Read Stump Speech Murder Online
Authors: Patricia Rockwell
Tags: #Fiction, #Mystery & Detective, #Women Sleuths
“I know you don’t have class now!” began Joan, and barged in, slamming Pamela’s office door closed behind her. “We have to talk.”
“I just got here,” moaned Pamela as she slid into the cushions of her comfy couch and began to unscrew the top of her thermos. Joan sat primly, as usual, on the straight back chair beside the door.
“I just heard from Martin,” announced Joan.
“Martin?” asked Pamela, “You mean James Grant’s law partner?”
“And campaign manager,” corrected Joan. Her upright posture was noticeably more severe than usual–obviously, indicative that Joan was on a mission.
“Yes,” continued Pamela. “You’re talking to him?”
“Actually,” explained Joan with more animation than she usually exhibited, “Willard contacted me.”

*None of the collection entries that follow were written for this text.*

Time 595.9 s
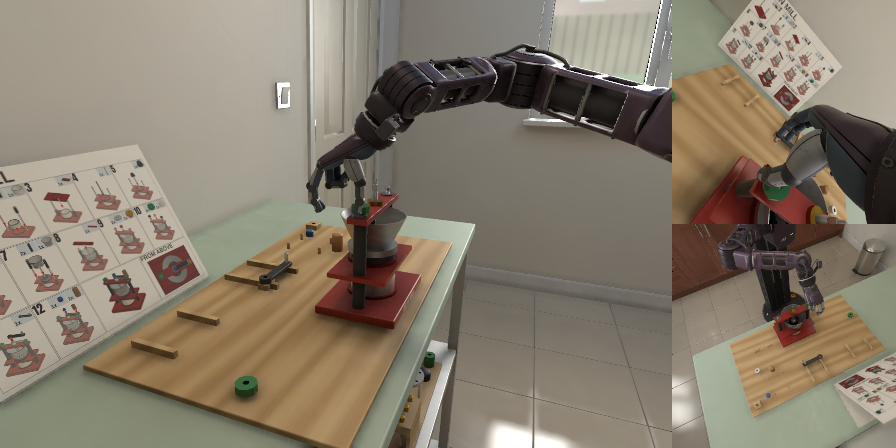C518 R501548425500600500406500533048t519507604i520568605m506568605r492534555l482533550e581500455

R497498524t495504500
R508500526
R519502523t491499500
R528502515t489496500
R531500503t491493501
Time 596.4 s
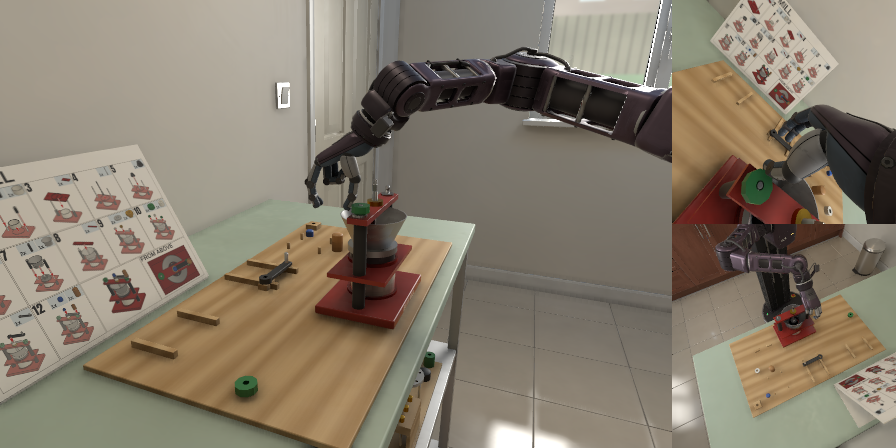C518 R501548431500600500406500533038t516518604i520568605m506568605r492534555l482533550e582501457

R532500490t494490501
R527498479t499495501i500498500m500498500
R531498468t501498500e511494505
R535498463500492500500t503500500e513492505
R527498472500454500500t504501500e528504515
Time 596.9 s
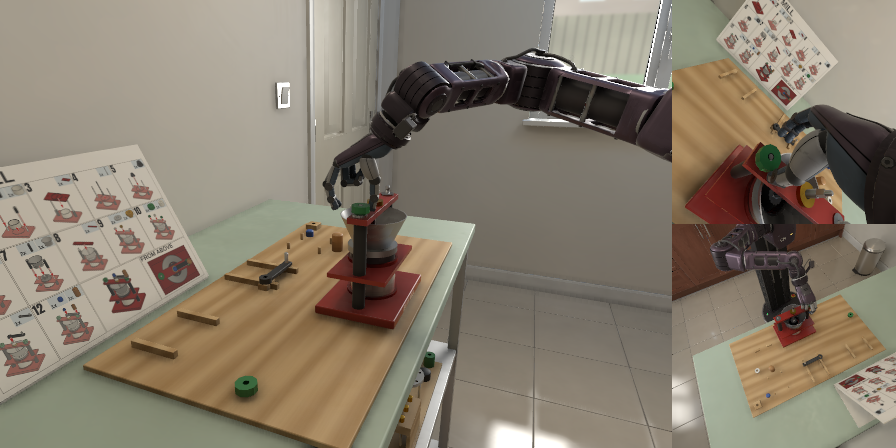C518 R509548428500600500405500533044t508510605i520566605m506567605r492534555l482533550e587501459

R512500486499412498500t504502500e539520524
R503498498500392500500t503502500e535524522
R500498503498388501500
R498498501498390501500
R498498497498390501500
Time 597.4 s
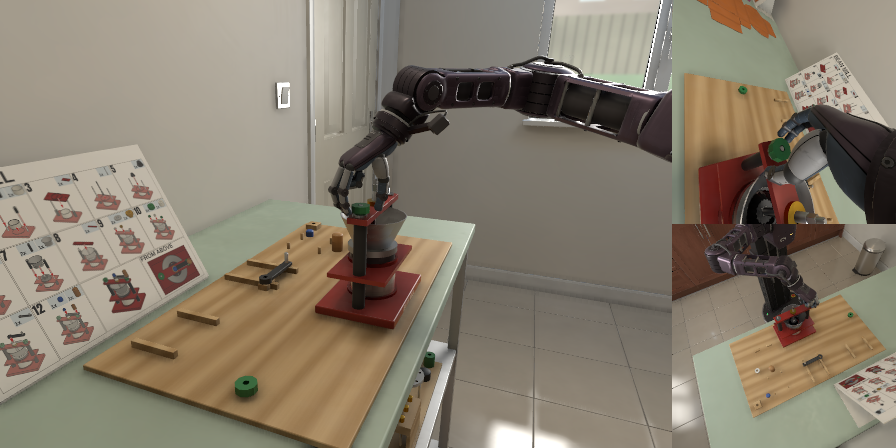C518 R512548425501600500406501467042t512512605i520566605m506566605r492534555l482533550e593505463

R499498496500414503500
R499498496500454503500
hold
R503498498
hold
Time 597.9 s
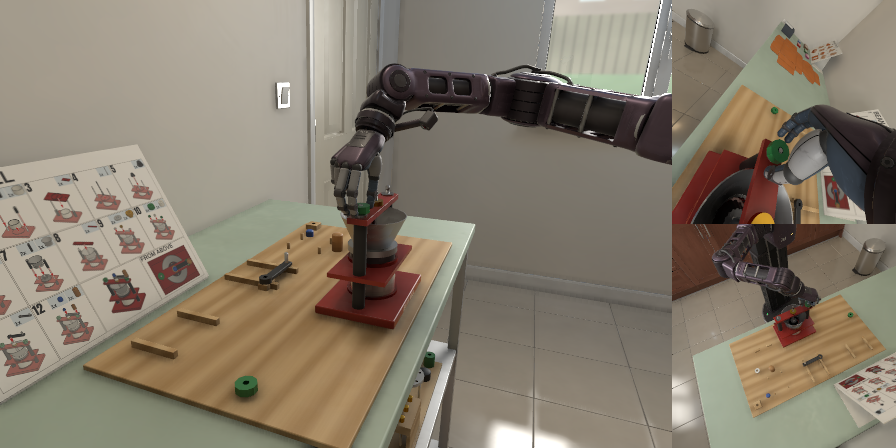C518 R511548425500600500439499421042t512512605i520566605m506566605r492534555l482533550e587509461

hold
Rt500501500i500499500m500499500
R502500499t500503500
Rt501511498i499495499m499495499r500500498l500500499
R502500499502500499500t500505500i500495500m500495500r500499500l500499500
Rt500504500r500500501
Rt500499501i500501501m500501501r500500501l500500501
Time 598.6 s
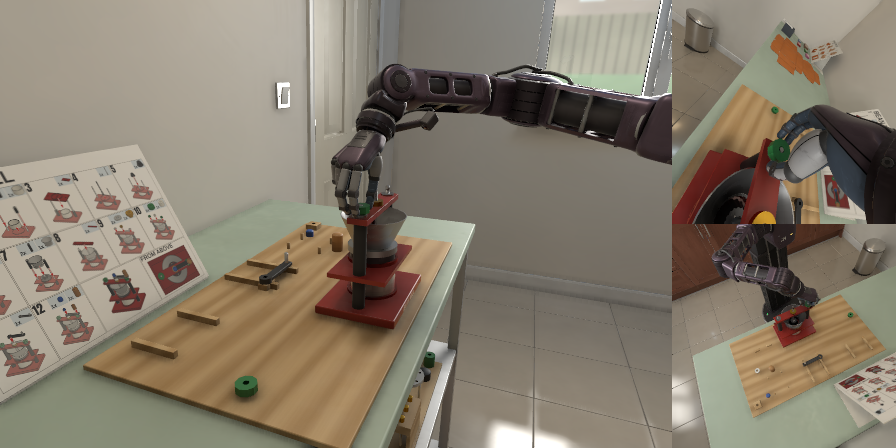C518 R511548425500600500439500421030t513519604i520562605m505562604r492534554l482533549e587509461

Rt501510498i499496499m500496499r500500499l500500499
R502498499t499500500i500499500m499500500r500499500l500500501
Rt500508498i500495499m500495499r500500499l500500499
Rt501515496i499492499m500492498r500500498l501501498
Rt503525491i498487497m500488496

“You said Martin Dobbs contacted you,” said Pamela, grimacing. Joan was on a roll and much further along in her journey than Pamela, who still maintained a blissful Monday morning fog.
“Martin contacted Willard and Willard called me.”
“Willard’s not here?” asked Pamela. It was not like Willard to make phone calls to them. If he needed to discuss something, he would typically wait until he saw Pamela at work. After all, his office was next door and all he had to do was tap on the adjoining wall.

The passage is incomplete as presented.